In-Depth

Controller Brown: Firefighter Raises “Unsustainable” In Houston City Budget

City Controller Chris Brown says Houston is already facing a budget deficit of at least $120 million in the next fiscal year. Enacting full pay parity for firefighters in a single year would nearly double that gap.

Controller Brown
Houston City Controller Chris B. Brown

Houston Mayor Sylvester Turner has announced plans to lay off up to 500 city employees to pay for raises for firefighters. News 88.7 has heard a lot of criticism from listeners saying the City of Houston has plenty of money and the layoffs are unnecessary.

City Controller Chris Brown said, to the contrary, the situation is every bit as bad as the mayor warns.

Houston has been wrestling with chronic budget deficits for years, taking in less in revenue than it pays out. Most of its expenses come in the form of wages and salaries for police, firefighters and municipal workers. Even before voters approved raises for firefighters last November, the City was looking at a deficit of between $120 million and $140 million for the next fiscal year.

But Brown said when voters approved Proposition B, linking firefighters’ pay levels to those of police, “You took a very difficult situation and you made it even more difficult…Our office has said it’s really unsustainable to be able to absorb an additional $100 million cost in one fiscal year when you’re already facing such a large budget shortfall.”

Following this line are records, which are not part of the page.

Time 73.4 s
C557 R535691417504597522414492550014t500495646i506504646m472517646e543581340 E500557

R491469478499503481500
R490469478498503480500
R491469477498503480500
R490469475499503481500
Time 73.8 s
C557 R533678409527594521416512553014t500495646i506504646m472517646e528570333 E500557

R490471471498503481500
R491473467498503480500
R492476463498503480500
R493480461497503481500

The controller said the City could absorb that extra cost if it’s spaced out over five years, rather than imposed all at once, as Proposition B requires.

“I can’t stress [enough] the importance of getting a negotiated deal with the firefighters,” Brown said. “I think that’s the only solution for us in this next budget cycle.” Failing that, the cost to the City will only grow in the following fiscal year, as firefighter salaries climb further to match scheduled police pay raises.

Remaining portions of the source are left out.